Enriquecimiento de fosfopéptidos a base de dióxido de titanio: un método para el aislamiento selectivo de fosfopéptidos de la biblioteca de péptidos

>1. Dióxido de titanio Enriquecimiento de péptidos pY

1. Vuelva a suspender los fosfopéptidos secos en 200 μL de 50% ACN, 0,1% TFA. Vórtice y centrifugarlos a 10.000 x g durante 30 s. Repita esto 1 vez para volver a suspenderlos bien.
2. Preparación de las perlas de TiO₂ contenidas en puntas que tienen una capacidad para muestras de 200 μL.
   1. Golpee suavemente el lado pequeño de la punta para mover el material hacia ese extremo. Enjuague la punta agregando 200 μL de ACN 100%, luego invirtiendo la punta y moviendo el extremo pequeño para mover el líquido hacia la tapa.
   2. Con una cuchilla de afeitar, corta el extremo pequeño de la punta y colócala sobre un tubo de baja unión a proteínas. (Evite usar tubos de poliestireno, ya que el TiO₂ se pegará a los lados del tubo). Retire el tapón e inserte una micropipeta para extraer el ACN restante. Repetir el lavado con 200 μL de 100% ACN. Las perlas de TiO₂ ahora se encuentran en el tubo de unión a proteínas bajas para los siguientes pasos.
   3. Preacondicionar TiO₂ con 500 μL de 100% ACN 2x. Pipetear para mezclar las perlas con el disolvente. Centrifugarlos a 100 x g durante 1 min.
   4. Condición TiO₂ con 500 μL de tampón de fosfato de sodio 0,2 M (pH ~7) 2x. Lavar las perlas con 300 μL de tampón de equilibrio 3x. Debido a que TiO₂ es muy denso, las cuentas se asentarán rápidamente.
3. Añadir 400 μL de 50% de ACN, 0,1% de TFA en el tubo de baja unión a proteínas, seguido de la adición de 84 μL de ácido láctico. Transfiera los fosfopéptidos resuspendidos al tubo de unión a proteínas bajas e incube durante 1 h a temperatura ambiente utilizando un rotador de extremo a extremo.

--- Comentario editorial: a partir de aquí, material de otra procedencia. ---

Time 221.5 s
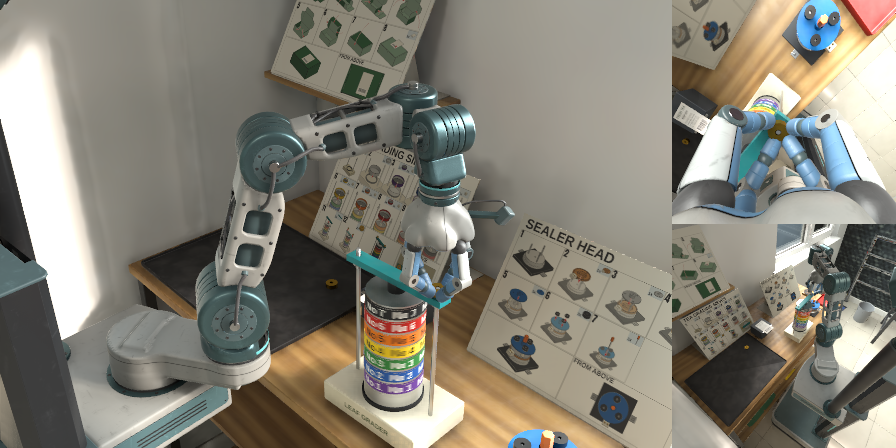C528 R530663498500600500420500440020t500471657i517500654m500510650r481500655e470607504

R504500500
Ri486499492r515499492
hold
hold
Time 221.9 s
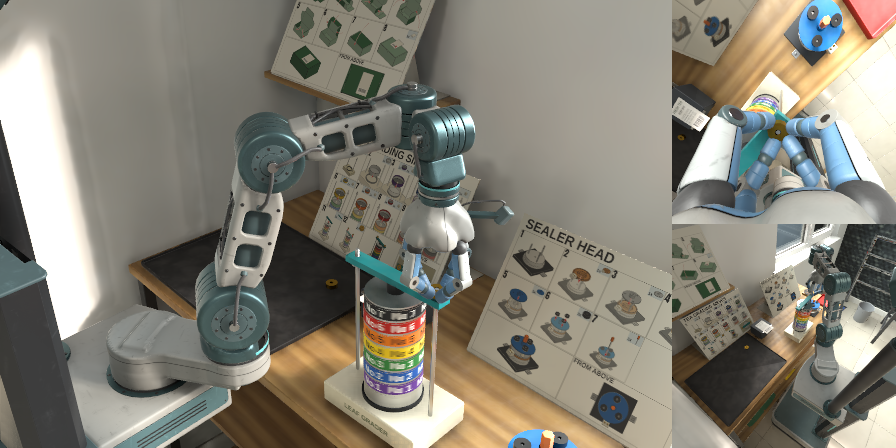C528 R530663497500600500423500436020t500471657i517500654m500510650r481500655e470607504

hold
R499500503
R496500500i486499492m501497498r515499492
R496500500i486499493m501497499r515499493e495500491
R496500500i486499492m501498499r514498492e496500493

4. Centrifugar las perlas a 100 x g durante 1 min para pelletizarlas. Lávelos con 300 μL de tampón de equilibrio (Tabla 1) 2 veces y gírelos a 100 x g durante 1 min.

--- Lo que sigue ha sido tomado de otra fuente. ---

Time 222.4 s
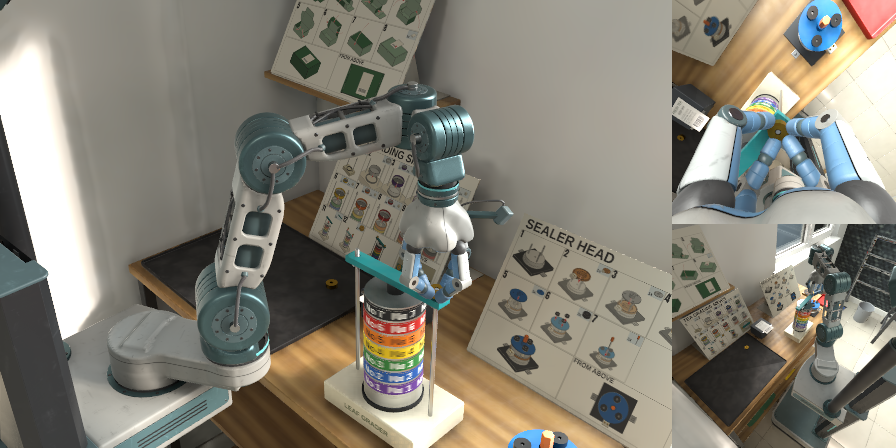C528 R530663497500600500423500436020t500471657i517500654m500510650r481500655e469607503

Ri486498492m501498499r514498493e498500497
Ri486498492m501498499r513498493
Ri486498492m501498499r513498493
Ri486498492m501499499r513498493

5. Enjuague las perlas con 300 μL de tampón de enjuague 2 veces y transfiérelas a un filtro de centrifugado de 0,2 μm. Gíralos a 1.500 x g durante 1 min.
6. Transfiera la unidad de filtro a un tubo limpio de 1,5 mL de baja unión a proteínas. Eluir el contenido 2x con 200 μL de 0,9% NH₃ en H₂O. Mida el pH con tiras de pH, que deben estar entre 10 y 11. Concentrar al vacío el eluido para que se seque durante la noche para evaporar el amoníaco.

Tabla 1: Tampones y soluciones.Esta tabla muestra las composiciones de los búferes y las soluciones utilizadas en este protocolo.